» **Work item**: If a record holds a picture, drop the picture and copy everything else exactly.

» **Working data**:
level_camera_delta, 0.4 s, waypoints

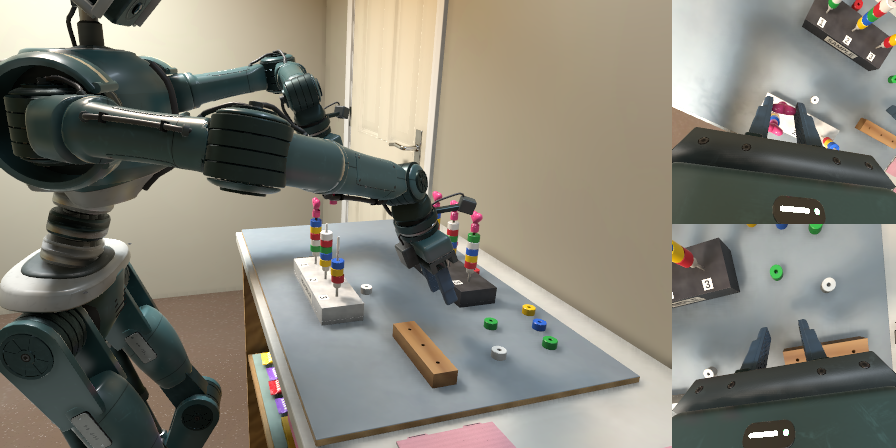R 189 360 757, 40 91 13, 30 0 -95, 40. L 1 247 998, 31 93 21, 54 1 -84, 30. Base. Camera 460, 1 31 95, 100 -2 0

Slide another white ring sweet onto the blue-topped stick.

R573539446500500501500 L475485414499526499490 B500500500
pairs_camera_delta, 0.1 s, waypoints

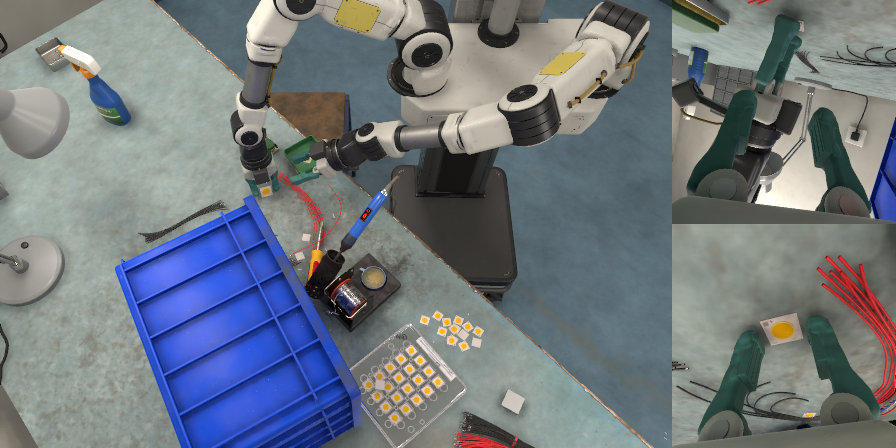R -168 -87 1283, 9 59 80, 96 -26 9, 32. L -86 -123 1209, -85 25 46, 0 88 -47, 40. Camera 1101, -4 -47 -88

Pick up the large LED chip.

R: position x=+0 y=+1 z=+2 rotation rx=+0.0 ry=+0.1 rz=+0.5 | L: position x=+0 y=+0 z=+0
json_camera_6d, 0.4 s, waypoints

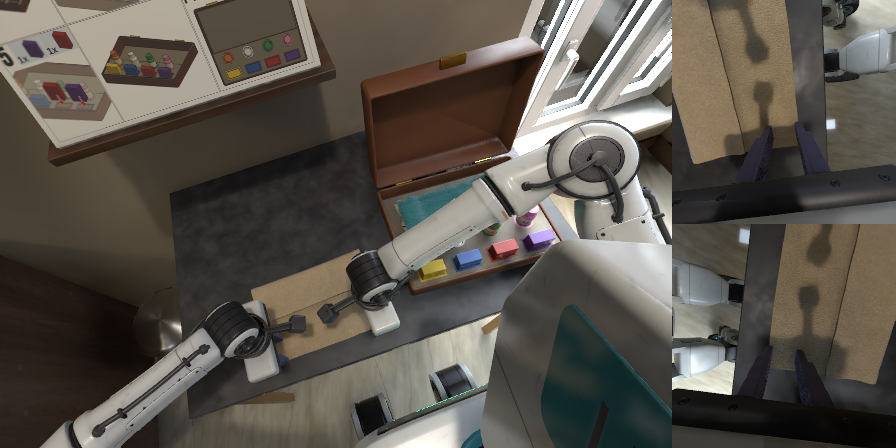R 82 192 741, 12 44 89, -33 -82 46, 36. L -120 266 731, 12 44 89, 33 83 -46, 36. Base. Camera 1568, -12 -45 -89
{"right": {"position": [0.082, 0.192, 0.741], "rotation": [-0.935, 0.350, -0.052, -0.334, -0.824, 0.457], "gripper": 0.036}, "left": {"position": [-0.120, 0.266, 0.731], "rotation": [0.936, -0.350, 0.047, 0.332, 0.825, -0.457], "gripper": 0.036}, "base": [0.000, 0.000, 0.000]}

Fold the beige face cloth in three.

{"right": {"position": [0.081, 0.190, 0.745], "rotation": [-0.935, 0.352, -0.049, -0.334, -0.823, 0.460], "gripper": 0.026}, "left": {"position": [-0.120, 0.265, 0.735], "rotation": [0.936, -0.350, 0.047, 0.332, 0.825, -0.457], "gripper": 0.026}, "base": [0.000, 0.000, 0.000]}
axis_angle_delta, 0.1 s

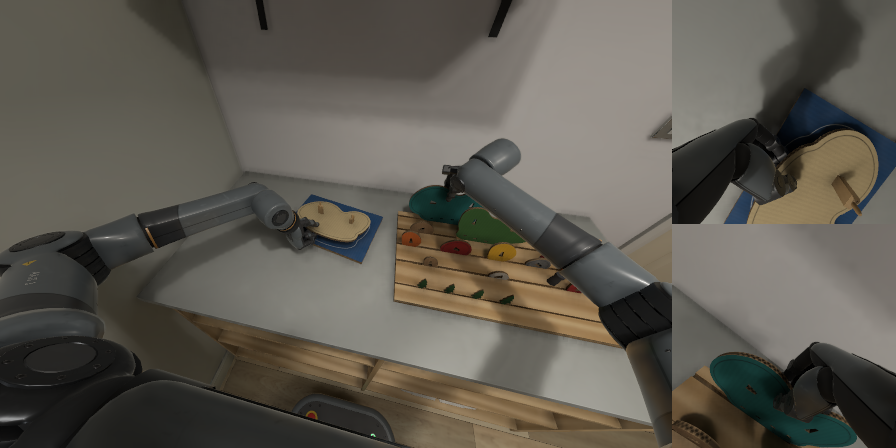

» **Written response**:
level_camera_delta, 0.4 s, waypoints

R 189 360 757, 40 91 13, 30 0 -95, 40. L 1 247 998, 31 93 21, 54 1 -84, 30. Base. Camera 460, 1 31 95, 100 -2 0

Slide another white ring sweet onto the blue-topped stick.

R573539446500500501500 L475485414499526499490 B500500500
pairs_camera_delta, 0.1 s, waypoints

R -168 -87 1283, 9 59 80, 96 -26 9, 32. L -86 -123 1209, -85 25 46, 0 88 -47, 40. Camera 1101, -4 -47 -88

Pick up the large LED chip.

R: position x=+0 y=+1 z=+2 rotation rx=+0.0 ry=+0.1 rz=+0.5 | L: position x=+0 y=+0 z=+0
json_camera_6d, 0.4 s, waypoints

R 82 192 741, 12 44 89, -33 -82 46, 36. L -120 266 731, 12 44 89, 33 83 -46, 36. Base. Camera 1568, -12 -45 -89
{"right": {"position": [0.082, 0.192, 0.741], "rotation": [-0.935, 0.350, -0.052, -0.334, -0.824, 0.457], "gripper": 0.036}, "left": {"position": [-0.120, 0.266, 0.731], "rotation": [0.936, -0.350, 0.047, 0.332, 0.825, -0.457], "gripper": 0.036}, "base": [0.000, 0.000, 0.000]}

Fold the beige face cloth in three.

{"right": {"position": [0.081, 0.190, 0.745], "rotation": [-0.935, 0.352, -0.049, -0.334, -0.823, 0.460], "gripper": 0.026}, "left": {"position": [-0.120, 0.265, 0.735], "rotation": [0.936, -0.350, 0.047, 0.332, 0.825, -0.457], "gripper": 0.026}, "base": [0.000, 0.000, 0.000]}
axis_angle_delta, 0.1 s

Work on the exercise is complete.